In recent years it seems that the august body l'Académie française which regulates the French language by approving new words and grammar is there just to prevent the French populace from communicating with the rest of the world, which speaks English. L'Académie has been forced to move with the times on a regular basis and now allows the French to have "un sandwich après le shopping" and to "jouer au football sur le weekend" but only reluctantly and avec gritted dents. Franglais, the adoption of perfectly formed English words to replace unnecessarily multisyllabic French compound windbag nouns, is anathema to l'Académie and the language of Shakespeare, Keats, Dickens, Jeffrey Archer and Professor Stanley Unwin is to be resisted to the last homme, and femme.
You might say that's all well and good, let them take their country down a cultural cul de sac for all we care but a decision at the latest Académie meeting has infuriated young and old alike throughout self-styled 'la belle France'. The decree that English pop music will be banned with immediate effect caused riots along the Champs Elysées and the trashing of record shops in the heart of French cities last night as French "popular" music CDs and records were burned throughout the country.

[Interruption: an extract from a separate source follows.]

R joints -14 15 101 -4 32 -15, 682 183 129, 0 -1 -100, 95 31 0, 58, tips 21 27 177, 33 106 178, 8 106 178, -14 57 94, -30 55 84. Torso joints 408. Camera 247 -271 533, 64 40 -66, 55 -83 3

Crowds were seen to be carrying placards and chanting their opposition to the forced imposition of French pop music. Cries of "Johnny Halliday est un vieux connard", "Charles Aznavour allez baiser" and "Vanessa Paradis, Joe le Taxi mange merde" rang out in the boulevards.

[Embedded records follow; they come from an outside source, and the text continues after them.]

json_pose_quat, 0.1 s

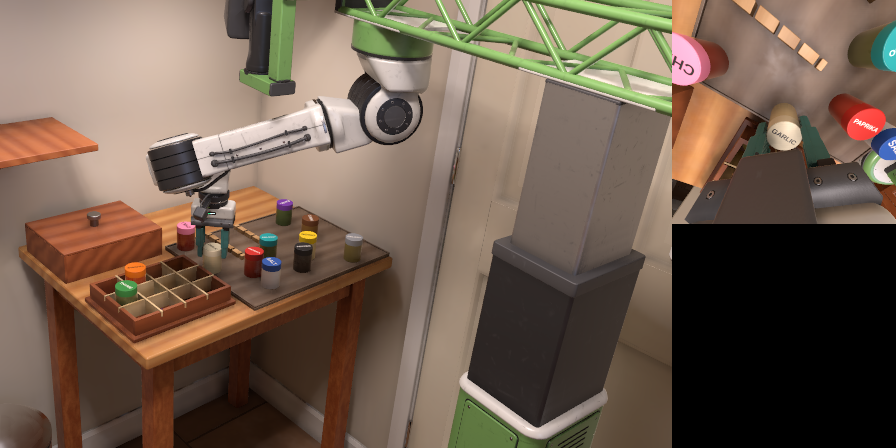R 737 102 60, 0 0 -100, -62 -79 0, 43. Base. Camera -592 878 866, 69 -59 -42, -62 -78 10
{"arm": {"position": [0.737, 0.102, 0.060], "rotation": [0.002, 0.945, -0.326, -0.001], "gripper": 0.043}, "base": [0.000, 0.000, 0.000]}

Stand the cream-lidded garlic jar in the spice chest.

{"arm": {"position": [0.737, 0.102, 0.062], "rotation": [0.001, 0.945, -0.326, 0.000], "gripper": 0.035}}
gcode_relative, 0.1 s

One enterprising shopkeeper was seen to be selling T-shirts bearing the slogan "Carla Bruni chanteuse? Va te foutre."
The Spoof's Paris correspondent managed to speak to one rioter who had broken off from his evening of drinking boules and smoking Pernod to join the angry throng.
"Merde alors, bloody Académie. They expect us to put up with zis shit French musique? I mean, it's all fucking accordions and warbling and avez vous jamais entendu French rap? Sacre bleu, give us something to which we can relate, something meaningful, peut-etre Wham's 'Wake me up before you gogo' or Black Lace's 'Agadoo'."
The Spoof asked the most famous living Frenchman, Le Professeur Arsene Wenger, for his opinion.
"It is surprising that my country which has given the world countless writer-philosophers like Jean-Paul Sartre, Albert Camus and Le Marquis de Sade, cannot produce one decent popular song apart from Surge Goesforit and Jane Firkin's 'Je t'aime moi non plus' but she's English anyway. It's probably best if we stick to making cheese, producing wine and having it off with each other's wives and girlfriends."